枚田にとってはテニスが州よりも優れている唯一の分野であり、自信だった。
「テニスしてたら、少しはぶさいくが補正されるかもな」
「ひどいなぁ」
「別にぶさいくが悪いとは言ってないじゃん」
枚田は、ふと窓ガラスに映る自分を見て、そんなにひどいだろうかと思った。
州はそんな枚田を見て愉快そうに笑っている。
肩に乗せていた足を首の後ろに回してくるから、引き寄せられる形で押し倒してしまった。
「嘘だってば」
枚田が機嫌を損ねたと思ったらしい州が訂正してくるが、枚田の全意識はこの州を組み敷くような——いわゆる正常位みたいな体勢に向けられていた。
焦るあまり、しかめ面になってしまったのだった。
枚田の反応が薄いのが気になったのか、彼は足をややずらし、腰に回してきた。
「わっ」
より体が密着し、変な声が出る。
「それほどひどくないって。ちょっとぶさいくなだけだよ」
彼は枚田の腰を足で挟みながら、意図的な力を込めて密着してきた。
「わかったよ。ぶさいくでいいから!」
抵抗による摩擦であっという間に下半身が反応してしまい、州を突き飛ばすようにして離れた。

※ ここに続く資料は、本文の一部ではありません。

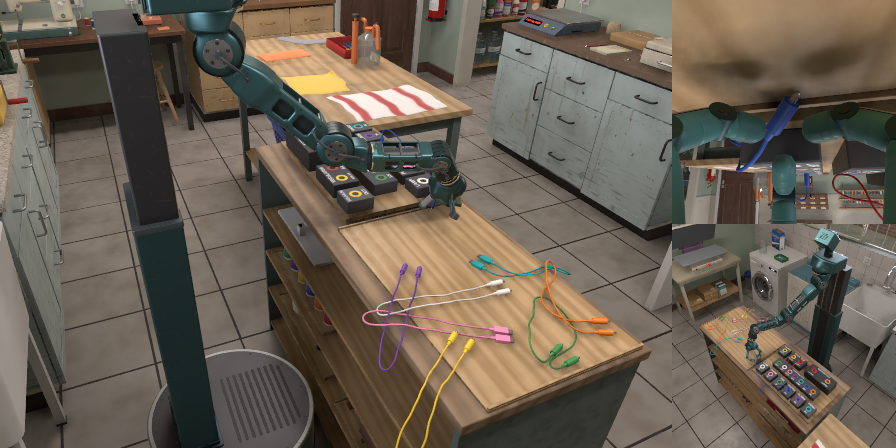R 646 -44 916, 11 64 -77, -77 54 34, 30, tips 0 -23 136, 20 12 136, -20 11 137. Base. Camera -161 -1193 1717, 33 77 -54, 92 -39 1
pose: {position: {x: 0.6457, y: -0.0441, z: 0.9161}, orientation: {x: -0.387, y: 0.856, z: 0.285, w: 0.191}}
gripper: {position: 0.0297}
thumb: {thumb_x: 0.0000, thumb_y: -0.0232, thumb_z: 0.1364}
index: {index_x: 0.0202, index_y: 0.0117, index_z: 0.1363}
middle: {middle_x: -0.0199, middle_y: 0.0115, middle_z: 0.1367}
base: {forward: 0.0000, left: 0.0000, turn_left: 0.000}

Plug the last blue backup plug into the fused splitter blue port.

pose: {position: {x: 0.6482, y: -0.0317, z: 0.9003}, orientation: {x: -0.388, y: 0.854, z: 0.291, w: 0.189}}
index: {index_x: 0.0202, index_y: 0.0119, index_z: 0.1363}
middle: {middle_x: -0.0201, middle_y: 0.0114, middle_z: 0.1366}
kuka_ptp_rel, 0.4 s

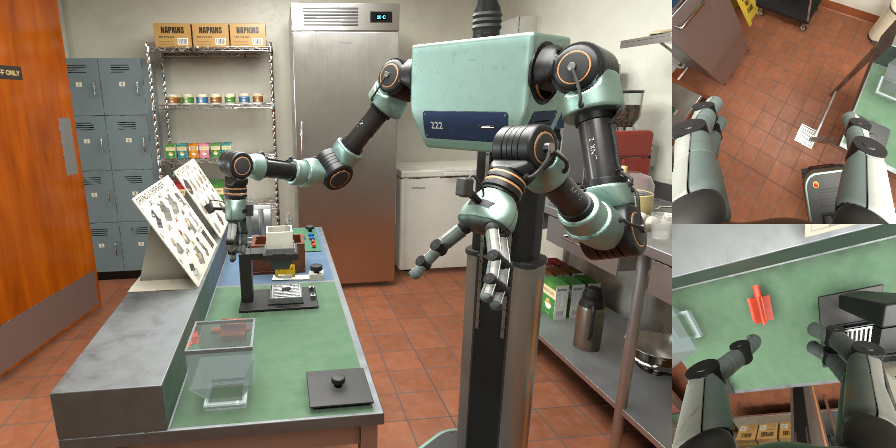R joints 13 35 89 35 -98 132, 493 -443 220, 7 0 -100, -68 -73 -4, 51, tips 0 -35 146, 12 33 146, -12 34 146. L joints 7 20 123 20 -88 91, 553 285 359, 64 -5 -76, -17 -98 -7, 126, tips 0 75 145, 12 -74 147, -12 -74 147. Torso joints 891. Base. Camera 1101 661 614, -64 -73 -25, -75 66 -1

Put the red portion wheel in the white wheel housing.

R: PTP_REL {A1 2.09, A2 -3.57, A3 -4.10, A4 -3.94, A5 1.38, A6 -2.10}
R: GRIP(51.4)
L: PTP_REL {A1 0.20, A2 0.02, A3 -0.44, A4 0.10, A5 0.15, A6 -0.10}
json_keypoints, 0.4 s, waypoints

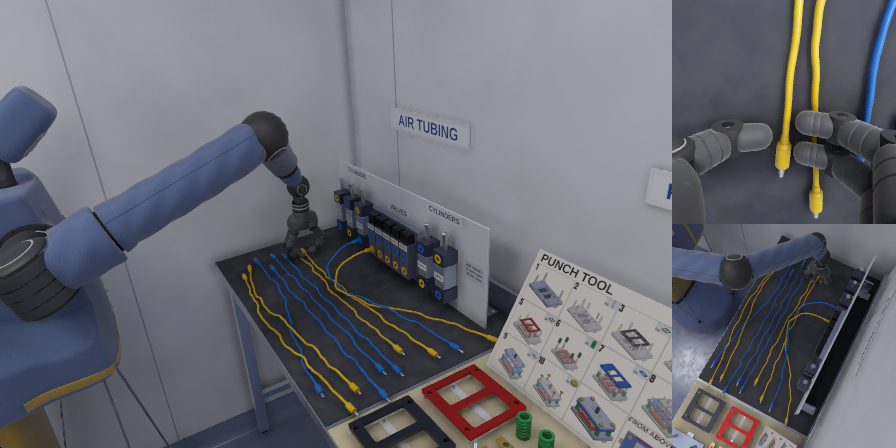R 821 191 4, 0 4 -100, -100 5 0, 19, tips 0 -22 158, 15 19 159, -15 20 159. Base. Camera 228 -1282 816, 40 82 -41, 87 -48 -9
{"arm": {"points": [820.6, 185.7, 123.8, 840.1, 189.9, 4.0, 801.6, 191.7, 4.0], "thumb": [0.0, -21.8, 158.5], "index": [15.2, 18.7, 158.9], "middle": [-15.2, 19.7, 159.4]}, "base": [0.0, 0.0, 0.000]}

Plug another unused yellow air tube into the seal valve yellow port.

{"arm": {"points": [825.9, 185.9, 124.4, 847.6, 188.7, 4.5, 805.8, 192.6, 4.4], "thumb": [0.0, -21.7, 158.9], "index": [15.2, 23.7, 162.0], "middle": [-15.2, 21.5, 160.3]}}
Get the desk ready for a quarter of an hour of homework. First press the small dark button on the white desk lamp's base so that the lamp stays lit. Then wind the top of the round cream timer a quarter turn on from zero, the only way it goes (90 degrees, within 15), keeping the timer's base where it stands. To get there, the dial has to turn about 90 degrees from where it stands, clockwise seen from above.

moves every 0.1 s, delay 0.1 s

互いに薄着だし、しっかり肌が触れ合っていたのだ。州にはもろにバレてしまっている。
彼がからかい半分で体を密着させてくることはよくあって、枚田はそのたび、こうして律儀に反応してしまう。
思春期のありあまる欲求を、自力でコントロールすることは不可能だった。
しかし、彼はそれに気づいていながらも、いつものように意地悪く追及してくることはなかった。
むしろ、なぜか安楽たる表情を浮かべる。それがよくわからなかった。
「勝ったらアイスおごってやるよ」
「もし負けたら?」
「マイのおごりな」
寝転んだまま、州が笑う。
この姿や肌の感触、温度を思い出しながら——今日も夜な夜な懊悩に浸ることになるのだろうと、枚田は思うのだった。